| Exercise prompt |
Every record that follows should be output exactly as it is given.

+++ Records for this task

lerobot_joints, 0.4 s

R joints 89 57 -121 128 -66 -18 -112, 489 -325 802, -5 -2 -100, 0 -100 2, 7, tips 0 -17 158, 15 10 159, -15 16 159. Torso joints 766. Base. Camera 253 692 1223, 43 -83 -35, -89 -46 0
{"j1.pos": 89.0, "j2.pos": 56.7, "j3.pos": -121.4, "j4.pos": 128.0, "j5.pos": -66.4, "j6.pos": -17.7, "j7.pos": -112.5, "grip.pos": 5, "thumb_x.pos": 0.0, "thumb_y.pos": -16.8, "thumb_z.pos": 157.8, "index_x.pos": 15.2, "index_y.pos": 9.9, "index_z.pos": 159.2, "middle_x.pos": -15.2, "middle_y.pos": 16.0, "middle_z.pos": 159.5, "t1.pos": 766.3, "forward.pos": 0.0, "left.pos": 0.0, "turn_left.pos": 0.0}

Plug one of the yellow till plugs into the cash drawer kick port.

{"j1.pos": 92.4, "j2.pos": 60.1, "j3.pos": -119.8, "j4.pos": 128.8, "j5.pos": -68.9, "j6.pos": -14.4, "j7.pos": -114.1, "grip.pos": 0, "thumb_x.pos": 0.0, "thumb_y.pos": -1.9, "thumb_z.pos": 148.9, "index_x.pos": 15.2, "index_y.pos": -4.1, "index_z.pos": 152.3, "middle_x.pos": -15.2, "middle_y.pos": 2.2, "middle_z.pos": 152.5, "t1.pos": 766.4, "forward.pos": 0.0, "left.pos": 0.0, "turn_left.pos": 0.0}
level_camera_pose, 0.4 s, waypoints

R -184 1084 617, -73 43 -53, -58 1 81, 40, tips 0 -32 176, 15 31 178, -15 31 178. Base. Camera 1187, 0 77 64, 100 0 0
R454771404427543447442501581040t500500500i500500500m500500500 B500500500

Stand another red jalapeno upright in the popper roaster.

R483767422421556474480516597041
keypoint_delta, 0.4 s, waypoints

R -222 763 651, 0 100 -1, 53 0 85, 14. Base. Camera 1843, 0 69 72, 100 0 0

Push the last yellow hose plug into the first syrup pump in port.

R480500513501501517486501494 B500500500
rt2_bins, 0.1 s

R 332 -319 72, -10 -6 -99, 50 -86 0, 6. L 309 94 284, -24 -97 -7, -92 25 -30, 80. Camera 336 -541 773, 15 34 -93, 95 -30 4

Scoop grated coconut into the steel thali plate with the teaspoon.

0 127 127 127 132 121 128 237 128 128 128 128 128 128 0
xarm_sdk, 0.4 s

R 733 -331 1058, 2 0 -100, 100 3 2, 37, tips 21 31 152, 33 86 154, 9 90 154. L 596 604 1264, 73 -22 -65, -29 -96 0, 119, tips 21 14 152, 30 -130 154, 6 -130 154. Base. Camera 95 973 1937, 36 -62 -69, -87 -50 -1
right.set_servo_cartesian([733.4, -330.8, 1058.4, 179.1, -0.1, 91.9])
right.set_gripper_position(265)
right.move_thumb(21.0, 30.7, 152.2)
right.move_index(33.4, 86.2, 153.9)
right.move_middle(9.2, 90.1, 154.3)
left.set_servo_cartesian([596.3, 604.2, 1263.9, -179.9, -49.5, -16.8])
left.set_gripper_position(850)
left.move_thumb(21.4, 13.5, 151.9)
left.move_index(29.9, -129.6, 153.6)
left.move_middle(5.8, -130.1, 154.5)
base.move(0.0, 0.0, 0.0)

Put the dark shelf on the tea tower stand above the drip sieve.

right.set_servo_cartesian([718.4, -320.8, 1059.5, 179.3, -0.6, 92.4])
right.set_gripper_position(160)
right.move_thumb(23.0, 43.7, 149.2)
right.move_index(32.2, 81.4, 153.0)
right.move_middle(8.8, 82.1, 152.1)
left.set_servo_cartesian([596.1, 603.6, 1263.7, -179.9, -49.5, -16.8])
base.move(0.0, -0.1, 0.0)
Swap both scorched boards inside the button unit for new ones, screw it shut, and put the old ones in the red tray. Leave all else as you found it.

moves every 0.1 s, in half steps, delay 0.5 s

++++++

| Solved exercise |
lerobot_joints, 0.4 s

R joints 89 57 -121 128 -66 -18 -112, 489 -325 802, -5 -2 -100, 0 -100 2, 7, tips 0 -17 158, 15 10 159, -15 16 159. Torso joints 766. Base. Camera 253 692 1223, 43 -83 -35, -89 -46 0
{"j1.pos": 89.0, "j2.pos": 56.7, "j3.pos": -121.4, "j4.pos": 128.0, "j5.pos": -66.4, "j6.pos": -17.7, "j7.pos": -112.5, "grip.pos": 5, "thumb_x.pos": 0.0, "thumb_y.pos": -16.8, "thumb_z.pos": 157.8, "index_x.pos": 15.2, "index_y.pos": 9.9, "index_z.pos": 159.2, "middle_x.pos": -15.2, "middle_y.pos": 16.0, "middle_z.pos": 159.5, "t1.pos": 766.3, "forward.pos": 0.0, "left.pos": 0.0, "turn_left.pos": 0.0}

Plug one of the yellow till plugs into the cash drawer kick port.

{"j1.pos": 92.4, "j2.pos": 60.1, "j3.pos": -119.8, "j4.pos": 128.8, "j5.pos": -68.9, "j6.pos": -14.4, "j7.pos": -114.1, "grip.pos": 0, "thumb_x.pos": 0.0, "thumb_y.pos": -1.9, "thumb_z.pos": 148.9, "index_x.pos": 15.2, "index_y.pos": -4.1, "index_z.pos": 152.3, "middle_x.pos": -15.2, "middle_y.pos": 2.2, "middle_z.pos": 152.5, "t1.pos": 766.4, "forward.pos": 0.0, "left.pos": 0.0, "turn_left.pos": 0.0}
level_camera_pose, 0.4 s, waypoints

R -184 1084 617, -73 43 -53, -58 1 81, 40, tips 0 -32 176, 15 31 178, -15 31 178. Base. Camera 1187, 0 77 64, 100 0 0
R454771404427543447442501581040t500500500i500500500m500500500 B500500500

Stand another red jalapeno upright in the popper roaster.

R483767422421556474480516597041
keypoint_delta, 0.4 s, waypoints

R -222 763 651, 0 100 -1, 53 0 85, 14. Base. Camera 1843, 0 69 72, 100 0 0

Push the last yellow hose plug into the first syrup pump in port.

R480500513501501517486501494 B500500500
rt2_bins, 0.1 s

R 332 -319 72, -10 -6 -99, 50 -86 0, 6. L 309 94 284, -24 -97 -7, -92 25 -30, 80. Camera 336 -541 773, 15 34 -93, 95 -30 4

Scoop grated coconut into the steel thali plate with the teaspoon.

0 127 127 127 132 121 128 237 128 128 128 128 128 128 0
xarm_sdk, 0.4 s

R 733 -331 1058, 2 0 -100, 100 3 2, 37, tips 21 31 152, 33 86 154, 9 90 154. L 596 604 1264, 73 -22 -65, -29 -96 0, 119, tips 21 14 152, 30 -130 154, 6 -130 154. Base. Camera 95 973 1937, 36 -62 -69, -87 -50 -1
right.set_servo_cartesian([733.4, -330.8, 1058.4, 179.1, -0.1, 91.9])
right.set_gripper_position(265)
right.move_thumb(21.0, 30.7, 152.2)
right.move_index(33.4, 86.2, 153.9)
right.move_middle(9.2, 90.1, 154.3)
left.set_servo_cartesian([596.3, 604.2, 1263.9, -179.9, -49.5, -16.8])
left.set_gripper_position(850)
left.move_thumb(21.4, 13.5, 151.9)
left.move_index(29.9, -129.6, 153.6)
left.move_middle(5.8, -130.1, 154.5)
base.move(0.0, 0.0, 0.0)

Put the dark shelf on the tea tower stand above the drip sieve.

right.set_servo_cartesian([718.4, -320.8, 1059.5, 179.3, -0.6, 92.4])
right.set_gripper_position(160)
right.move_thumb(23.0, 43.7, 149.2)
right.move_index(32.2, 81.4, 153.0)
right.move_middle(8.8, 82.1, 152.1)
left.set_servo_cartesian([596.1, 603.6, 1263.7, -179.9, -49.5, -16.8])
base.move(0.0, -0.1, 0.0)
Swap both scorched boards inside the button unit for new ones, screw it shut, and put the old ones in the red tray. Leave all else as you found it.

moves every 0.1 s, in half steps, delay 0.5 s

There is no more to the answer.